Figure 10 Heating temperature and heating rate versus time for a Sr.20/RMM sample annealed at 900° measured at 20 mg ml −1 in a field of 236 kHz, 80 Oe.
Finally, we present in figure 11 heating curves measured in a field of 236 kHz, 60 and 80 Oe at a concentration of 20 mg ml −1 of Sr.25/RMM/900° NPs in water and in oil. By comparison of the corresponding curves, one can see that the saturation temperature of the oil ferrofluid is about 4 ° higher and its specific loss power is two times greater than the corresponding parameters of the water ferrofluid. The observed better heating performance of the oil ferrofluid is assumed to result from its higher viscosity.

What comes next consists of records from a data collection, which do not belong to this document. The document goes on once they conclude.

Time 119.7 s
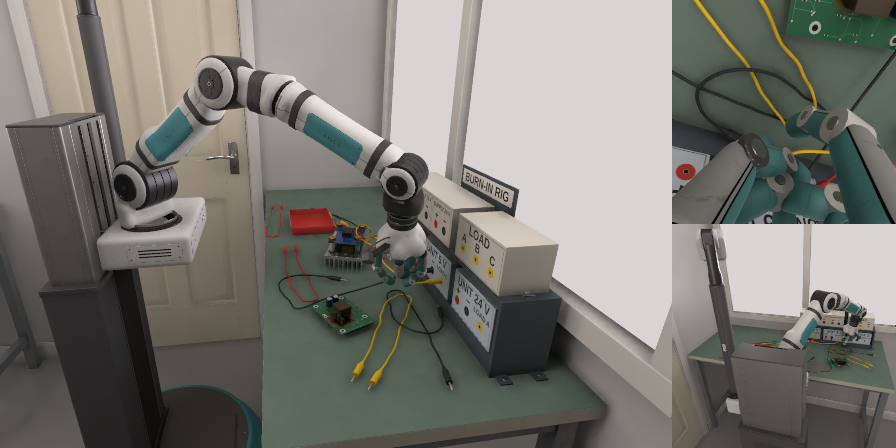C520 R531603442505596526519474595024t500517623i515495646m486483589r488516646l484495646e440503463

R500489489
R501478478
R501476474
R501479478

Figure 11 Heating curves for Sr.25/RMM/900 °C at a concentration of 20 mg ml −1 in oil (O) and water (W) measured in a field of 236 kHz with two amplitudes of 60 and 80 Oe.
4. Conclusion
By careful and systematic measurements of heating curves for ferrofluids of La 0.7 Sr x Ca 0.3−x NPs, several specific characteristics of heating effects have been indicated:
- Saturation heating temperature, which could be explained by T C -related fuse of heating.
- Two regions of temperature increase rate have been shown for which the heating characteristic temperature T b,heat is preliminarily assumed to relate to the magnetization onset temperature of the blocking type, T b,mag .
- Heating power versus heating field amplitude does not follow the square law for the case of high NP concentration. This suggests the existence of some strong dipolar interaction between the nanoparticles in dense ferrofluids.
Remarks (ii) and (iii) require more investigations to elucidate the relationship between heating characteristics and basic properties of the magnetic nanoparticle system.
Acknowledgments
The research has been done with financial support from a grant of the National Foundation for Science and Technology Development (Code: 103.02.48.09).